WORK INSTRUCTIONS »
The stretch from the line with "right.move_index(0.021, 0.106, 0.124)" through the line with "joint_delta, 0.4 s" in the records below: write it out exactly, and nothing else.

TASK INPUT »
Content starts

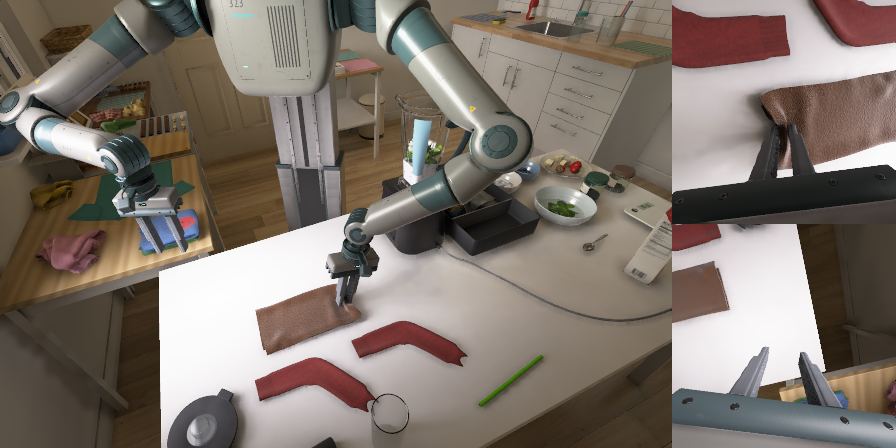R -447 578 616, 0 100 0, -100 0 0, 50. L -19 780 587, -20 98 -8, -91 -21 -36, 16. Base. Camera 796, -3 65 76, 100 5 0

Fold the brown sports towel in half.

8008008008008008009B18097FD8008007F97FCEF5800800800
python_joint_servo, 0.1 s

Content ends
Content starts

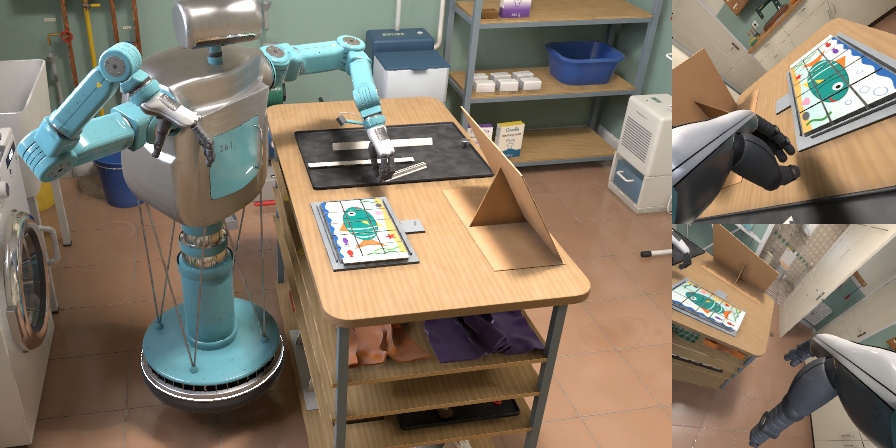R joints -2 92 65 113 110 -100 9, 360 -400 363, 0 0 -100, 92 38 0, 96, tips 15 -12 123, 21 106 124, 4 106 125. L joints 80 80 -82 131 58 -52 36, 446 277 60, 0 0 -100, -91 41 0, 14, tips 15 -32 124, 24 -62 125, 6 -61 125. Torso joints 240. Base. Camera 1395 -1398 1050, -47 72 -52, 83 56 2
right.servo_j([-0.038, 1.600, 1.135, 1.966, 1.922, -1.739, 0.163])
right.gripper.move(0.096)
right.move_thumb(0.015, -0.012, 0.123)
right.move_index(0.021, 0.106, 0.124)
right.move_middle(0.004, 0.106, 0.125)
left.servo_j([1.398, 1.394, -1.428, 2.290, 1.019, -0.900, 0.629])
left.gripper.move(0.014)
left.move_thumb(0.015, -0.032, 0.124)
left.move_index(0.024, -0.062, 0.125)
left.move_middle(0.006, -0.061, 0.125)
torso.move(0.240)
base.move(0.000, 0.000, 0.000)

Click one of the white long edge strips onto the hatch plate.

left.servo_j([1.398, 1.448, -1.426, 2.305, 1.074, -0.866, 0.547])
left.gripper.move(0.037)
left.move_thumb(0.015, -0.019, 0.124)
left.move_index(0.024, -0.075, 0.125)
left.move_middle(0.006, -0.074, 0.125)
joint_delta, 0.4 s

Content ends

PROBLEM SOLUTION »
right.move_index(0.021, 0.106, 0.124)
right.move_middle(0.004, 0.106, 0.125)
left.servo_j([1.398, 1.394, -1.428, 2.290, 1.019, -0.900, 0.629])
left.gripper.move(0.014)
left.move_thumb(0.015, -0.032, 0.124)
left.move_index(0.024, -0.062, 0.125)
left.move_middle(0.006, -0.061, 0.125)
torso.move(0.240)
base.move(0.000, 0.000, 0.000)

Click one of the white long edge strips onto the hatch plate.

left.servo_j([1.398, 1.448, -1.426, 2.305, 1.074, -0.866, 0.547])
left.gripper.move(0.037)
left.move_thumb(0.015, -0.019, 0.124)
left.move_index(0.024, -0.075, 0.125)
left.move_middle(0.006, -0.074, 0.125)
joint_delta, 0.4 s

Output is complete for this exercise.